Аллейн задумчиво посмотрел на него.
– Как доктор Темплетт был одет? – поинтересовался инспектор.
– Не знаю. Хотя знаю. Донегольский твид.
– Пальто?
– С оттопыренными карманами? – с усмешкой поинтересовался Генри.
– Да вроде нет, – откликнулся Джослин. – Почему? Боже праведный, неужели вы думаете, что он взял «кольт»?
– Мы должны рассматривать все варианты, сэр, – ответил инспектор.
– Боже! – воскликнул эсквайр. – Это значит, что они все под подозрением? Да?
– Включая и нас, – уточнил Генри. – Видите ли, теоретически это мог быть и доктор. Элеонор уже вся изошла ядом по поводу его связи с миссис Росс. Заметьте, мистер Аллейн, как я себя защищаю.
– Боже праведный! – воскликнул Джослин. – Как ты можешь говорить такое? Это очень серьезное дело. А ты очерняешь в глазах мистера Аллейна человека, который…

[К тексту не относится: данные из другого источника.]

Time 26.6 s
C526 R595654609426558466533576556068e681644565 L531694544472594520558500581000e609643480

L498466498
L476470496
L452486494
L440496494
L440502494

– Я же сказал, что рассуждаю теоретически, вспомни, – начал оправдываться Генри, – я ни в коем случае не считаю Темплетта убийцей. А что касается мистера Аллейна…
– Я обо всем стараюсь составить свое мнение. Очернения людей не происходит, – объяснил свою позицию инспектор.
– И в конце концов, – продолжил Генри, – ты так же можешь высказаться и против меня. Если бы я знал, что у меня получится незаметно убить кузину Элеонор, то, говорю честно, я бы так и поступил. И можно представить, какое сильное искушение испытывал мистер Коупленд после того, как она…
– Генри!
– Но, дорогой отец, мистер Аллейн собирается выслушать все местные сплетни, если он уже этого не сделал. Безусловно, инспектор будет подозревать каждого из нас по очереди. Даже дорогая кузина Элеонор попадает под подозрение. Может, она сделала себе нарыв на пальце специально? Или могла сымитировать все. Почему бы нет? Грима было достаточно. Конечно, в таком случае она немного перестаралась. Но это может быть чистой воды обман.
– Бесполезное и опасное пустословие! – закричал Джослин. – Ей было невыносимо больно. Я знаю ее с детства и ни разу не видел, чтобы Элеонор плакала. Она же Джернигэм.
– Если она и ревела, то больше от досады, потому что не могла сыграть свою любимую «Венецианскую сюиту», если хотите знать мое мнение. Из ее глаз можно выжать исключительно слезы гнева. Она плакала, когда ей удаляли желчный пузырь? Нет. Она Джернигэм.
– Перестаньте, сэр! – резко сказал Джослин.
– Насколько я понимаю, единственный человек, который точно не мог это совершить, – несчастная Идрис Кампанула.